The state-run exploration and production firm said it is in talks to acquire nearby exploration blocks adjacent to Offshore Block 5 as part of its strategy to expand its international portfolio. PPL also expressed optimism about the Eastern Offshore Indus C Block, a joint venture with Turkish Petroleum Overseas Company, calling it a “strategic collaboration” with promising results expected.
The company plans to drill 12 wells in fiscal year 2026 across frontier and offshore regions, including four development wells.
Drilling activity in frontier regions, such as the Suleiman Belt in Balochistan, is planned for fiscal years 2026-27. PPL expects to spud an offshore well by the first quarter of FY27.
The Lal X-1 well is currently in testing, with its potential to be assessed after drilling two to three more wells.
Gas production and financials
PPL’s gas production stood at 204,853 million cubic feet (mmcf) in FY25. Management said output could have been 10% higher if not for production curtailments caused by excess re-gasified liquefied natural gas (RLNG) in the system, which reduced production by about 73 million cubic feet per day (mmcfd). The company estimated lost revenue of around PKR 20 billion for the year.
By the end of FY25, PPL’s cash and short-term investments totaled PKR 80 billion, down from PKR 112 billion the previous year, primarily due to payment of a Sui lease extension bonus.
In the first quarter of FY26, recovery from Sui Southern Gas Company (SSGC) improved to 100%, compared with 82% in FY25. However, recovery from Sui Northern Gas Pipelines Ltd. (SNGPL) fell to 84% from 95% a year earlier.

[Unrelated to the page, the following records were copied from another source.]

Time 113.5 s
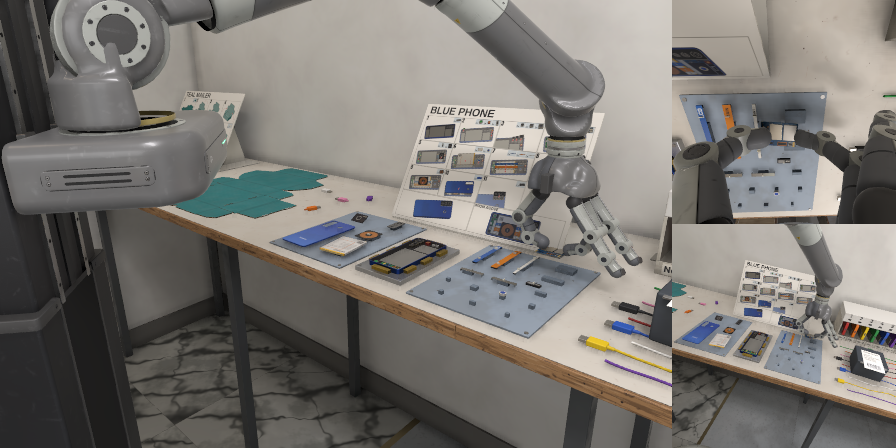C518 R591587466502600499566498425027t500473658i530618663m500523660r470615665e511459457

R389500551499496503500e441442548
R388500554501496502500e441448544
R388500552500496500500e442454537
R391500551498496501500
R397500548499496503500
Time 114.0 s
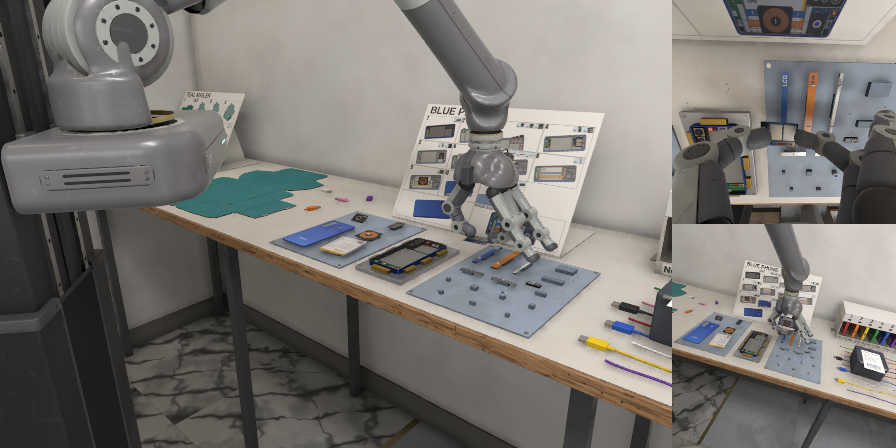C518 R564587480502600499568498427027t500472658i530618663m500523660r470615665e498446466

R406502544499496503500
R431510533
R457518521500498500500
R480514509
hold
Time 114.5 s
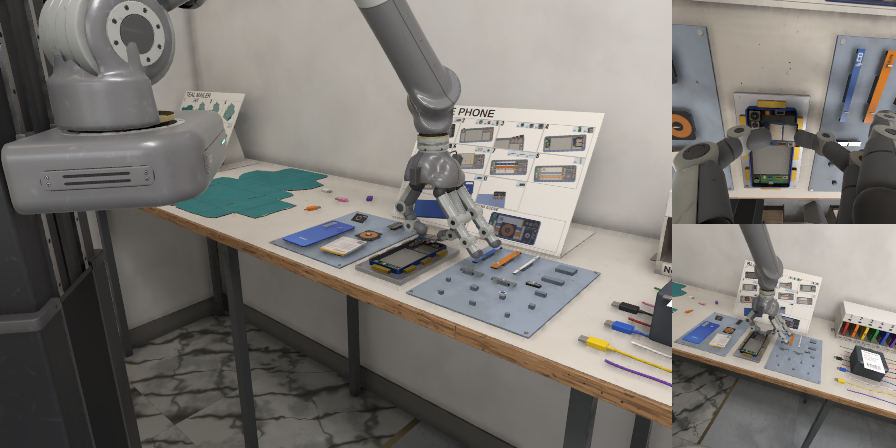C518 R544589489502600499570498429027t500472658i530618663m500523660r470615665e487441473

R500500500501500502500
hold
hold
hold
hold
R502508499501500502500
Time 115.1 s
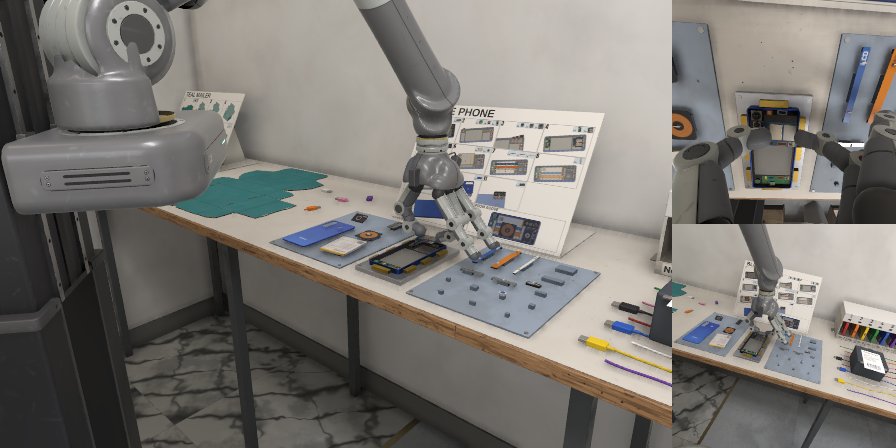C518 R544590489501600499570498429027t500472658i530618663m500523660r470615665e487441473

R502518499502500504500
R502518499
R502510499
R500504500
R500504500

Management said it remains confident that the government will resolve the gas sector’s circular debt, similar to the power sector’s recent progress.
Third-party sales and diversification
PPL is negotiating gas sales with 10 third-party companies, though management said transmission-grade and infrastructure limitations, especially pipeline constraints, continue to pose challenges.
The company said its diversification into mining is gaining traction amid Pakistan’s evolving energy landscape, led by the Barite-Lead-Zinc project, which is expected to drive future growth.
Discoveries and dividends
PPL announced multiple discoveries during FY25, including two operated finds—such as the Pateji X-1 well in Sindh’s Shahbandar Block—and six in partner-operated assets. The company drilled 11 exploration and four development wells across its portfolio.
“We are proud to share that production from Pateji X-1 started in a record time of less than five months,” management said. Additionally, Adhi South 8 & 9 and Jhim East X-1 were brought online during the year.
Despite LNG-related supply restrictions and lower offtakes from Kandhkot, PPL’s average production remained around 632 million standard cubic feet per day equivalent.
The company also improved its dividend payout ratio to 22% in FY25, with a dividend per share (DPS) of PKR 7.5, up from an 18% payout ratio the previous year.